Coding - Weighted LRU Cache - xAI Interview Question | DarkInterview

Weighted LRU Cache

Problem Overview

Design and implement a Weighted LRU (Least Recently Used) Cache that extends the traditional LRU cache by assigning a size (or weight) to each item. Unlike a standard LRU cache where each item counts as 1 toward the capacity, in a weighted LRU cache, the capacity is calculated as the sum of all item sizes.

This variant is commonly used in systems where cached items have varying memory footprints, such as:

Image caching (different resolutions have different file sizes)
API response caching (responses vary in payload size)
Database query result caching (result sets have different row counts)

Requirements

Your implementation should support two core operations: [Source: darkinterview.com]

get(key): Retrieve the value associated with the key. Returns -1 if the key doesn't exist.
put(key, value, size): Insert or update a key-value pair with an associated size. If adding the item causes the total size to exceed capacity, evict the least recently used items until there's enough space.

Example

# Source: https://darkinterview.com/collections/m5n8v3x1/questions/4d7c77cc-58d1-4334-9322-a034c2c0d19a
# Capacity is 10 (total weight, not item count)
cache = WeightedLRUCache(capacity=10)

cache.put("a", 1, 3)      # Cache: {"a": (1, size=3)} -> total size = 3
cache.put("b", 2, 4)      # Cache: {"a": (1, 3), "b": (2, 4)} -> total size = 7
cache.put("c", 3, 5)      # Exceeds capacity (7 + 5 = 12 > 10)
                          # Evict "a" (LRU, size=3) -> total size = 4
                          # Now add "c" -> total size = 9
                          # Cache: {"b": (2, 4), "c": (3, 5)}

cache.get("a")            # Returns -1 (evicted)
cache.get("b")            # Returns 2 (marks "b" as recently used)

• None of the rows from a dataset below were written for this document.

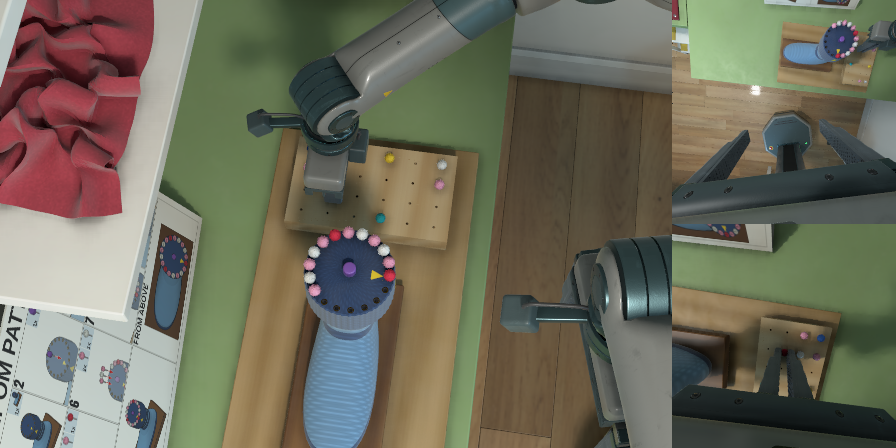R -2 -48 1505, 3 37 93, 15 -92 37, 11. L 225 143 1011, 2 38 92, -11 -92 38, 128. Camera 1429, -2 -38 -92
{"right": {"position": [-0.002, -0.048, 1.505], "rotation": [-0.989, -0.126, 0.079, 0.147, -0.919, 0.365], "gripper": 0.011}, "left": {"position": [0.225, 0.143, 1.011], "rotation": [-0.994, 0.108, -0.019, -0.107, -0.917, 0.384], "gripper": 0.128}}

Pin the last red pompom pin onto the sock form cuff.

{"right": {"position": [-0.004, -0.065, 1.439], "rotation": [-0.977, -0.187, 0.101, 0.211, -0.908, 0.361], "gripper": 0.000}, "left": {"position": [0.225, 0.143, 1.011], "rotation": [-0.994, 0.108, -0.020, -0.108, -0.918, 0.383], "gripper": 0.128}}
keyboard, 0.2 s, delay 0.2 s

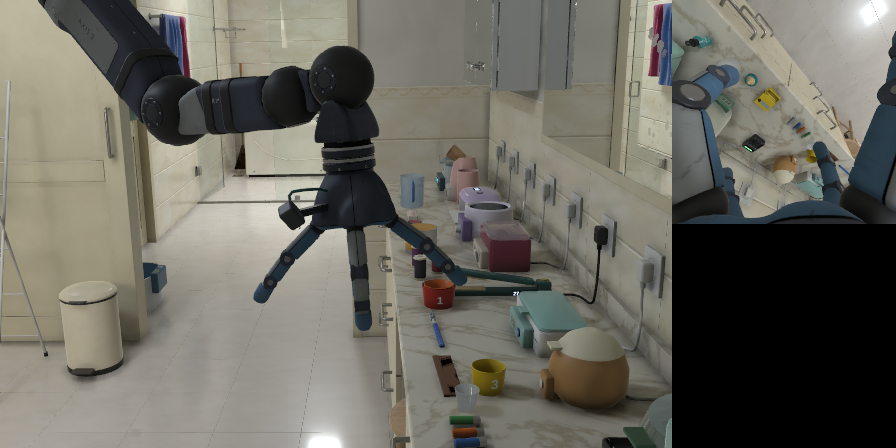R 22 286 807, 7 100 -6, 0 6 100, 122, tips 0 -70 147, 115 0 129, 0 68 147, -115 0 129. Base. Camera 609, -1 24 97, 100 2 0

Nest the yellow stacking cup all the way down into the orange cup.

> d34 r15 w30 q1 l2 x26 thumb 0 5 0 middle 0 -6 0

cache.put("d", 4, 3)      # Would exceed (9 + 3 = 12 > 10)
                          # Evict "c" (LRU, size=5) -> total size = 4
                          # Add "d" -> total size = 7
                          # Cache: {"b": (2, 4), "d": (4, 3)}

Part 1: Basic Implementation

Problem Statement

Implement a WeightedLRUCache class with the following interface:

# Source: https://darkinterview.com/collections/m5n8v3x1/questions/4d7c77cc-58d1-4334-9322-a034c2c0d19a
class WeightedLRUCache:
    def __init__(self, capacity: int):
        """
        Initialize the cache with a maximum total capacity (by weight).

        Args:
            capacity: Maximum total size of all cached items
        """
        pass

    def get(self, key: str) -> int:
        """
        Get the value associated with the key.

        Returns:
            The value if key exists, -1 otherwise.
        """
        pass

    def put(self, key: str, value: int, size: int) -> None:
        """
        Insert or update a key-value pair with the given size.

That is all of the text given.